朝食を終えた後、私は当主のグンター・アルノルト公爵の部屋に呼び出され、早々に男装をするように命じられた。しかもその理由が、貴女の愛娘の縁談話を円滑に進めるための芝居ですって?
***
仮想18世紀 マテーウス皇国
七つの大洋の一つ、グナード洋に浮かぶ島国であるマテーウス皇国は、通称『海の宝石箱』と呼ばれる程、海の幸に恵まれた国だ。
人と海の世界が共存する浜辺の街は、今や世界でも指折りの観光名所である。街並みはブルーオーシャンの美しさを引き立てる為に、民家は全て白い壁で統一されており、道路は全て石畳で作られている。
海の中では色鮮やかなサンゴ礁を、街の中では海の恵みを堪能できると、市街地でありながら他国の貴族に人気の旅行地である。
観光市街地を抜け皇国の中央に向かって進めば、そこにあるのは貴族の豪邸が建ち並ぶ高級住宅地 ベルガー。
私、ラウラ・アルノルトは、ベルガーの一等地に屋敷を構えるオスカー・アルノルト侯爵の一人娘だった。
仲睦まじく暮らしていた私達だったが、私が8歳の時、突如としてその幸せは幕を閉じた。
父と母が他界した。
死因は食中毒と聞かされた。
身寄りがなくなった私は、父の双子の弟 グンター・アルノルト公爵家に身を置くことになった。
父と何一つ違わない瓜二つな顔……葬儀の後に初めて公爵を見た時、私は思わず涙を流した。
でも、似ているのは顔だけだった。
双子でいつも兄の父と比べられ育ってきた公爵の人格は、父への憎悪で歪みに歪んでいた。彼には父のような優しさなど兼ね備えていない。父への復讐のつもりか、公爵は私を奴隷同然に扱った。
公爵家に来たその日から私は地下の物置部屋暮らし。侯爵家から持ってきた荷物の全ては公爵の一人娘 リアに奪られ、服は使用人からもらったお古のお仕着せ1枚で凌ぐ日々。働けど働けど賃金が貰えるわけもなく、食事は一日に一度与えられるだけ。
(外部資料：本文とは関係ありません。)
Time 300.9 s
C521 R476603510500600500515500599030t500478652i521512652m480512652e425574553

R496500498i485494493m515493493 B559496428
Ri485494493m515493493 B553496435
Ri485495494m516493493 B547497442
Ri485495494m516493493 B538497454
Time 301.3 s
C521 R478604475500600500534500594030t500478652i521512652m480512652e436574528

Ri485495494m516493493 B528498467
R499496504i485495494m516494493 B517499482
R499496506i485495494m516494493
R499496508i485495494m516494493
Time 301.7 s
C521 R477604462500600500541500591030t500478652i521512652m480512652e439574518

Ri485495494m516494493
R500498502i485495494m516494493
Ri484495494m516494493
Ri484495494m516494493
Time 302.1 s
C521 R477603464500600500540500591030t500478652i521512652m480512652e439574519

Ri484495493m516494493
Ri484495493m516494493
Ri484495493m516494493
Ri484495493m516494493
それでも私が2年間耐え続けてきたのは、これでも食わせてもらっている身だったから。どんなに理不尽な目に遭っても、どんなにお腹が空いて死にそうになっても、どんなに寂しくて悲しくても……生きているだけマシだと思ったから。
だから、二ヶ月前のあの日の朝に言われた公爵のバカみたいな命令だって私は受け入れた。
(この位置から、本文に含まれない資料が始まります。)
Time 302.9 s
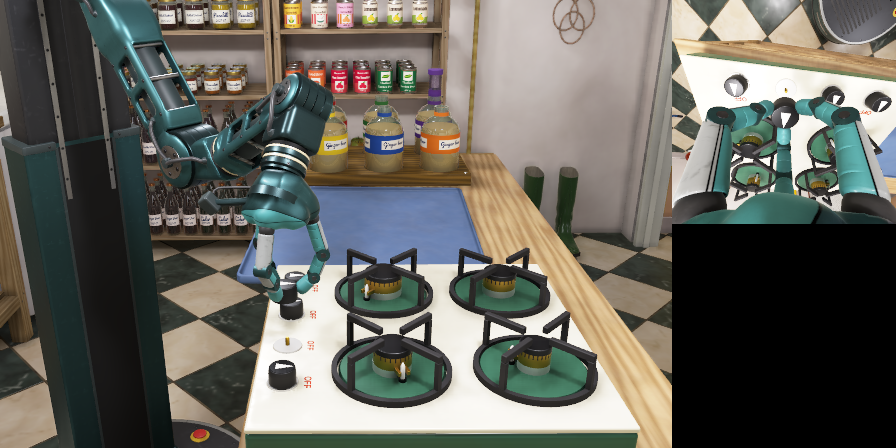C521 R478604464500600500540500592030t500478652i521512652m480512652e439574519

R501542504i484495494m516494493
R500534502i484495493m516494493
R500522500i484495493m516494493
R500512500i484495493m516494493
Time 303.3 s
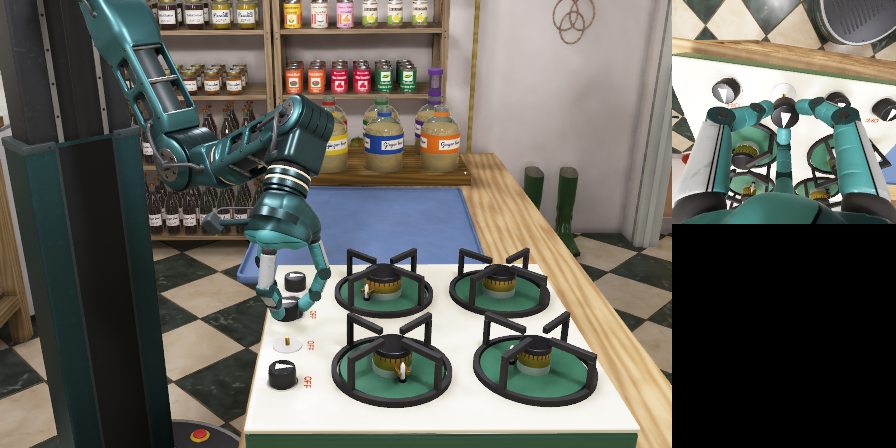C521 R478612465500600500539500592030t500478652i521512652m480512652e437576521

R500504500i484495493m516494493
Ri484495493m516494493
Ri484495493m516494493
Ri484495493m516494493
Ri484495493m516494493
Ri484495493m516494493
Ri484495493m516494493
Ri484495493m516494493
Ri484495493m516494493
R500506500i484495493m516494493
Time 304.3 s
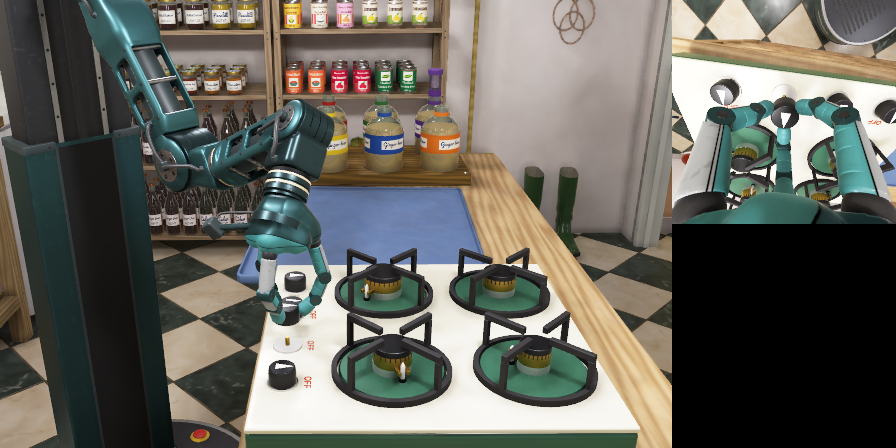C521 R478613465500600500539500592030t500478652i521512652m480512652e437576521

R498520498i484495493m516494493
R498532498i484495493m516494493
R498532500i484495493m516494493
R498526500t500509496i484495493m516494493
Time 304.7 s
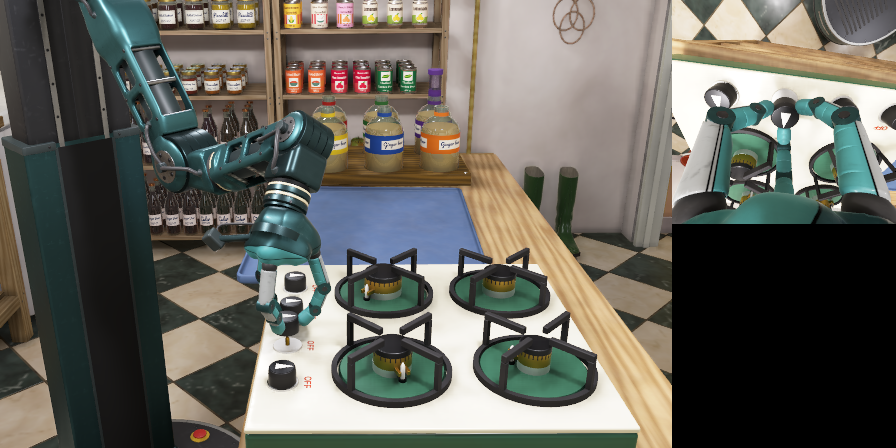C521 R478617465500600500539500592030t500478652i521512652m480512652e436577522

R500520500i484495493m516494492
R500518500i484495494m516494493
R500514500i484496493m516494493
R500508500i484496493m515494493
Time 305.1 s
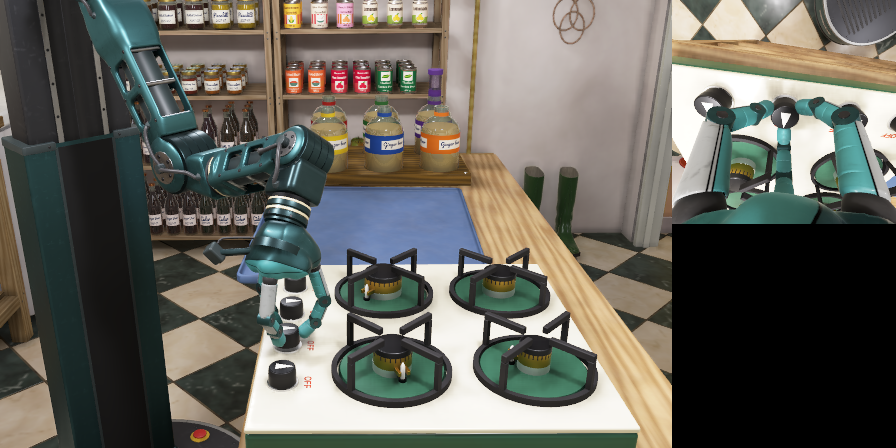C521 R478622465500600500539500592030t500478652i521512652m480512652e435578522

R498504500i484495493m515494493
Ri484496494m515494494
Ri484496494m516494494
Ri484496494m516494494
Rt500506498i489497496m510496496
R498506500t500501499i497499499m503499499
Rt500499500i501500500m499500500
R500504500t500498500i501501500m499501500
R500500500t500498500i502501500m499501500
二ヶ月前、アルノルト公爵家にマテーウス皇国第二王子との縁談話が持ちかけられた。公爵にとって王族との繋がりは願っても無いこと。目から鱗とはまさにこの事だった。
しかし、ここで一つ問題が生じた。
私が公爵家の養女となった事で、公爵家は戸籍上、リアよりも誕生日が早い私が長子となったのである。
王族から申し込まれた縁談話に対し、長子を差し置いて二子が申し出るなんて、リアの世間体を悪くすることこの上ない。
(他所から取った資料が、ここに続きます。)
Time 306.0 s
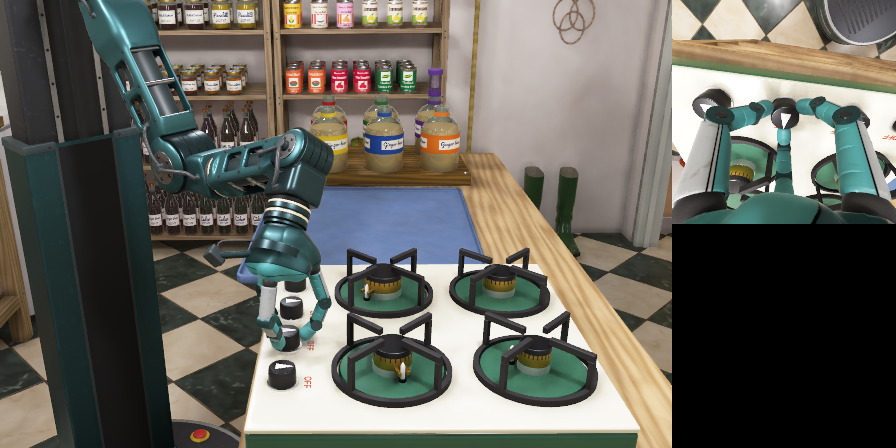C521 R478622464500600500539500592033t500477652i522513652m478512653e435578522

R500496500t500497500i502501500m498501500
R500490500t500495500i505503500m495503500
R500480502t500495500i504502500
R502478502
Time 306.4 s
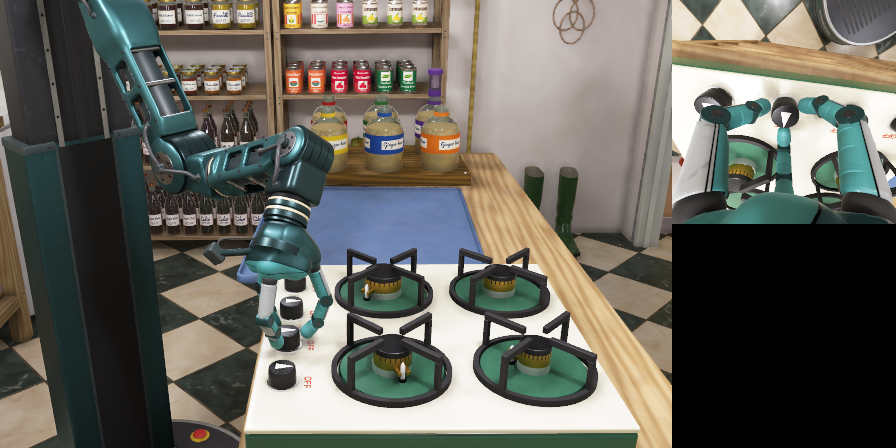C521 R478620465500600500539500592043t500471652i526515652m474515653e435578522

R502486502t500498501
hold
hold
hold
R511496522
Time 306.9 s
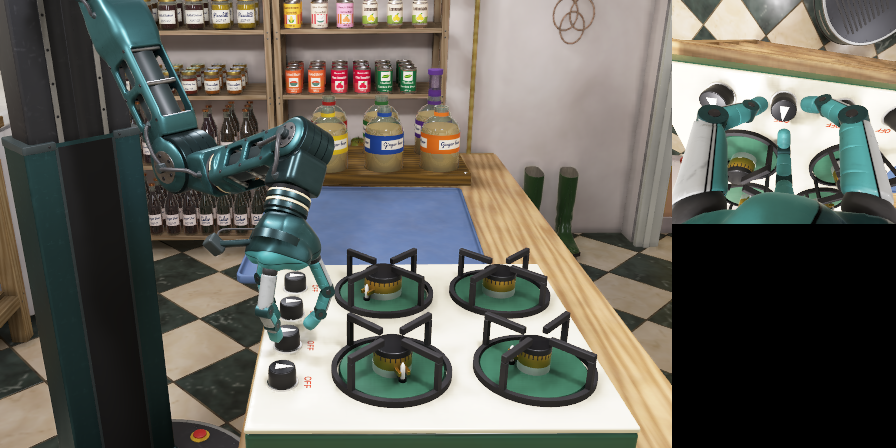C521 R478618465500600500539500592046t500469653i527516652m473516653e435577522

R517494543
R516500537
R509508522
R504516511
リアの品位を疑われないよう、尚且つリアと皇子の婚約を成立させる為に、公爵が考え出した愚策が私の男装だったのである。
公爵に命令された夜、母様が好きだと言ってくれた髪を切った。まるで夜の星空を閉じ込めたような濃紺の髪と金の髪が織り混ざった長い髪を、私は生まれて初めて短髪にした。元々目が切れ長だった事も相まって、髪を切っただけで、男か女かの区別は簡単にはできなくなった。
服装もお仕着せから作業着に変え、さらには女と気付かれないよう屋敷内の男性の動きや仕草を見よう見まねで真似た。そのせいで作業着姿で働き始めたと同時期に、私は物置部屋から出てこなくなったと、使用人達の間で噂されるようになった。誰も、私が男装している事に気付かなかったのだ。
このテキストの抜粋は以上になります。